En noviembre de 2024, y con motivo de la presentación del club deportivo Kendra, se me invitó a impartir una charla sobre literatura de montaña. Dicha charla formaba parte del conjunto de actividades que, durante dos jornadas, tuvieron lugar en el refugio del Meicín, a los pies de Peña Ubiña. Meses más tarde, en abril de 2025, se me invitó a participar en un evento de similares características. Esta vez, se trataba de celebrar el cincuenta aniversario del club de montaña Etorkizuna —Etorkizuna Mendi Taldea—. Para ello, entre otras cosas, se organizó una mesa redonda en Bilbao sobre montañas y libros —moderada por Argiñe Areitio, directora de la editorial SUA Edizioak—, alrededor de la cual nos reunimos Juanjo San Sebastián, Ramón Olasagasti, Karlos Aretxabaleta y yo misma. Estas dos ocasiones me concedieron la oportunidad de sistematizar muchas ideas que yo ya andaba barruntando desde hacía tiempo en relación a este subgénero literario, es decir, al de la literatura de montaña. Ahora, he decidido reunir esas ideas en un ensayo breve dividido en tres partes y abierto a la discusión.
¿Qué queremos decir cuando decimos «literatura de montaña»?
Empecemos por el primer término de la expresión: literatura. Partiré de la premisa de que lo literario no es aquello que ocurre solamente en los libros, ni tampoco aquello que ocurre solamente a través de la escritura. La literatura es cotidiana y la hacemos presente cada vez que relatamos lo que nos sucede, por ejemplo. Para entender esto, me gusta aludir a dos conceptos acuñados por Ortega y Gasset: el de razón vital y el de razón narrativa. La razón que empuja las decisiones y los movimientos de los seres humanos —y me atrevería a decir que los de cualquier cuerpo— no es una razón lógica, no es una razón pura. Es una razón vital, fuertemente ligada a las inclinaciones, necesidades, condicionamientos, anhelos, miedos y demás dimensiones interrelacionadas, transindividuales y biográficas que van configurando la trayectoria particular de cada ser. Pero, además, mientras vivimos, nos contamos nuestra vida por el camino. Elaboramos una narración en paralelo a la vivencia. Somos novelistas sin remedio. No podemos evitar la literatura. Por lo tanto, la literatura no es nada elevado, no es algo propio de élites culturales o de profesionales de la palabra. La literatura es inevitablemente común.
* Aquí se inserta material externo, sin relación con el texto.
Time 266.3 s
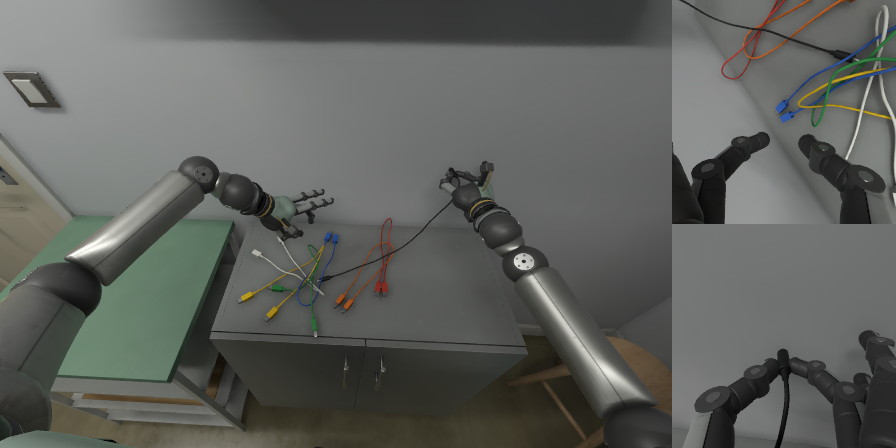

Y está socializada. Esto quiere decir que existe todo un entramado de discursos en el espacio social que se afectan entre sí y se tensionan entre sí, que crean estilos y orientan las subjetividades. Ese entramado se cuece a fuego lento dentro del caldero de los cuentos —siguiendo una metáfora desarrollada por J. R. R. Tolkien para hablar de los cuentos de hadas—. Cada voz narrativa tira de un hilo contenido en el caldero de los cuentos y lo despliega en un estilo que es a la vez indirecto y libre —y esta es una idea que puede ser rastreada en los «Postulados de la lingüística» de Deleuze y Guattari, capítulo contenido en el libro Mil mesetas—.
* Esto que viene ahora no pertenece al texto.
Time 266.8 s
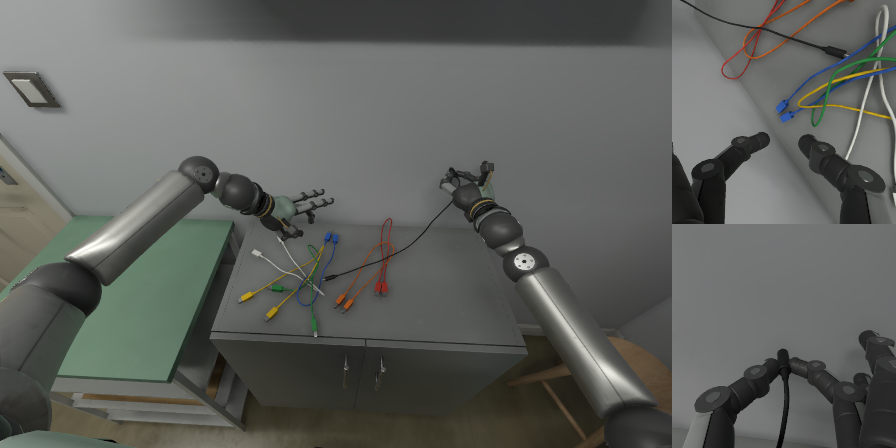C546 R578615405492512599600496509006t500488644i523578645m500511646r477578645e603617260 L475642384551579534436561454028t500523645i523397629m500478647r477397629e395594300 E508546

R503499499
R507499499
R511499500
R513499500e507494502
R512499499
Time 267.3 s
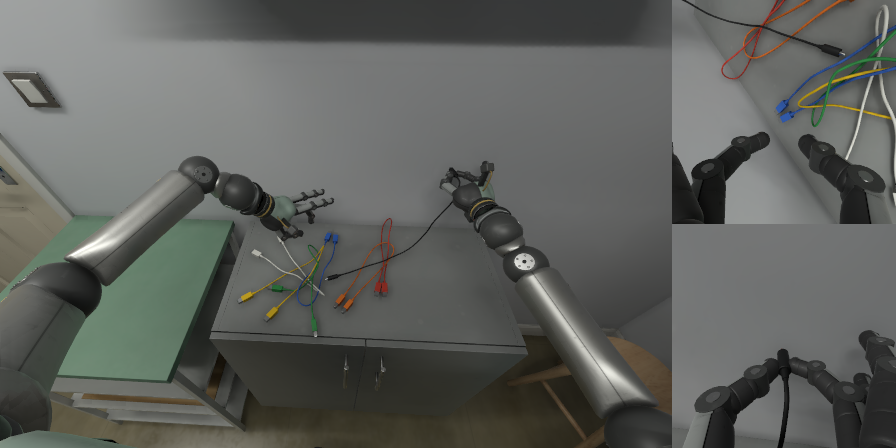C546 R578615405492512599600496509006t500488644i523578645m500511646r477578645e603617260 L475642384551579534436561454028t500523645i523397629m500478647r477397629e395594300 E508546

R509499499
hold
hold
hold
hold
¿Y qué hay de lo segundo? ¿Qué hay de la otra mitad de la expresión «literatura de montaña»? Bueno, en relación a ese segundo término —montaña—, he de decir que es mentira. Ningún hilo narrativo perteneciente a la literatura «de montaña» habla de las montañas en sí. Nunca. La literatura de montaña habla, más bien, de lo que los seres humanos hacen en las montañas. Ni siquiera las guías de itinerarios o las descripciones orográficas son nunca formas de hablar de las montañas «objetivamente». Hemos de reconocer que la literatura de montaña es, en realidad, literatura de montañismo —entendiendo montañismo no en el sentido habitual, sino como toda relación antrópica con las montañas—. La literatura de montaña es siempre antropocéntrica, por más que se quiera sugerir que lo que importa es la montaña. No: lo que importa es retratar cómo a algunos seres humanos les importan las montañas, de qué manera les importan. Hay que aprender a percibir la diferencia. La literatura de montaña no habla de las montañas, sino del ensamblaje [montañas + seres humanos + muchas más cosas] —para comprender la noción de ensamblaje en toda su riqueza, recomiendo leer a Jane Bennett—.
Los tipos de libros que históricamente han formado parte de la literatura de montaña son muy variados: biografías y autobiografías, diarios, crónicas e informes —de expediciones, por ejemplo—, descripciones —etnográficas, sociológicas, geográficas, geológicas—, novelas, guías, manuales... En casi todos los casos, se trata de literatura de no ficción. Existe, por supuesto, la literatura de montaña de ficción, pero esta está mucho peor valorada en general. George Pokorny, que, en su texto titulado «Fiction in mountaineering literature» —contenido en el número 329, volumen 85, del The Alpine Journal—, elabora un listado de las diferentes familias en las que la ficción de montaña se puede subdividir, también aporta una serie de razones para comprender la mencionada tendencia a infravalorar la ficción con respecto a la no ficción en este territorio literario. Hay que señalar por adelantado que el propio Pokorny defiende dicha infravaloración; piensa que la ficción de montaña es un campo abocado al fracaso y que la «gran novela de ficción alpina» está aún por llegar. Recordemos, no obstante, que el texto de Pokorny es de 1980, y que, quizás, en el año 2025, esa novela por llegar ya haya llegado. De todos modos, y a pesar de lo desfasado que pueda parecer el corpus literario al que Pokorny hace referencia para sostener su tesis, leer su texto es importante a día de hoy porque, personalmente, creo que en el ámbito de la literatura de montaña sigue existiendo una cierta animadversión o un cierto recelo hacia la ficción.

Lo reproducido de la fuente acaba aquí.